Die wasserbauliche Planung zur Mündungsrenaturierung selbst ist eng an naturraumtypischen
Vorbildern orientiert. So ist ein wesentliches Charakteristikum eines Mündungsbereiches die
intensive hydraulische Kommunikation von Haupt- und Nebenfluss, also von Rhein- und
Lippewasserständen. Mündungen sind häufig rückstaubeeinflusst und können lange
Überflutungen aufweisen. Sie sind Bereiche mit einer hohen Morphodynamik.
Hergestellt wird ein breites, strukturreiches und auf fast ganzer Länge unbefestigtes Gerinne mit
größeren Ufer- und Mittenbänken. Unterhalb der B 8-Brücke erfolgt die Neutrassierung der Lippe
auf etwa 1200 m mit einer Sohlanhebung um ca. 3 m gegenüber der heutigen Lippe. Die
Profilbreite des Kastenprofils schwankt zwischen 60 – 160 m, mit Einschnittstiefen von 2-3 m (die
heutige Lippe ist etwa 50 m und im unteren Abschnitt etwa 30 m breit, heutige Einschnittstiefen
liegen bei 4-6 m).
Im Bereich der geplanten Brücke der B 58 n wird die Lippe in ihr altes Bett zurückgeführt, von dort
aus erfolgen noch erhebliche Sohlaufweitungen.
Das Gefälle beträgt zwischen ca. 0,3 ‰ und etwa 0,6 ‰. Insgesamt soll die Tiefenerosion in dem
neu gebauten Abschnitt auf Dauer unterbunden sein (Nachweis Strömungsmodelle).
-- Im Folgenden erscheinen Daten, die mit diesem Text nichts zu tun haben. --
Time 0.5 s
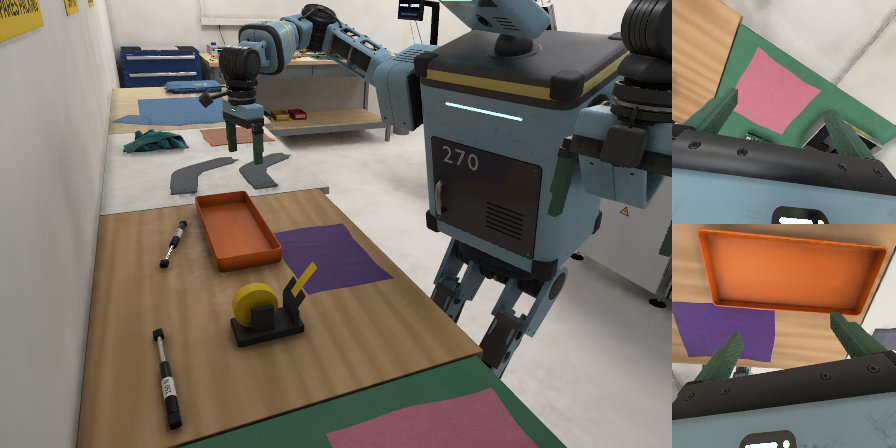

Diese neue und weitgehend sehr naturnahe Lippe durchfließt eine ebenfalls weitgehend neue
Aue, sie wird durch Abtrag von im Durchschnitt 1,5 bis 3 m Boden deutlich gegenüber heute tiefer
gelegt (im Rahmen des mit beantragten Bodenabbaus). Der gesamte gewonnene Boden wird im
Gelände selbst wieder eingebaut. Teilweise wird er zur Höherlegung der Sohle, zum größeren Teil
zur Verfüllung des Tagebausees Lippeaue Süd verwendet. Vor allem der Bodenabtrag in der Aue
ermöglicht die mündungstypisch hohe Überflutungsdynamik. Die Flächen im zentralen Bereich der
Aue sollen etwa 60 Tage im Jahr überflutet sein, die äußeren Fläche etwa 20 Tage im Jahr.
Integriert sind auch Flutrinnen, die noch häufiger, etwa 120 Tage im Jahr Wasser führen. Darin
soll es auch noch mehr oder weniger ständig Wasser führende Kolke geben. Das Altrheinarmrelikt
Isaak ist ebenso wie die geplanten Tagebaurestseen an die Auendynamik angeschlossen.
Der gesamte Bereich soll nach Herstellung sich selbst überlassen werden. Hergestellt wird ein
Initialstadium für eine eigendynamische und mündungscharakteristische Flussentwicklung, in der
mündungsspezifische Auenhabitate und Lebensgemeinschaften entstehen können.
Die Planung ist weit fortgeschritten, die Planfeststellungsunterlagen sollen noch dieses Jahr bei
der Bezirksregierung Düsseldorf eingereicht werden.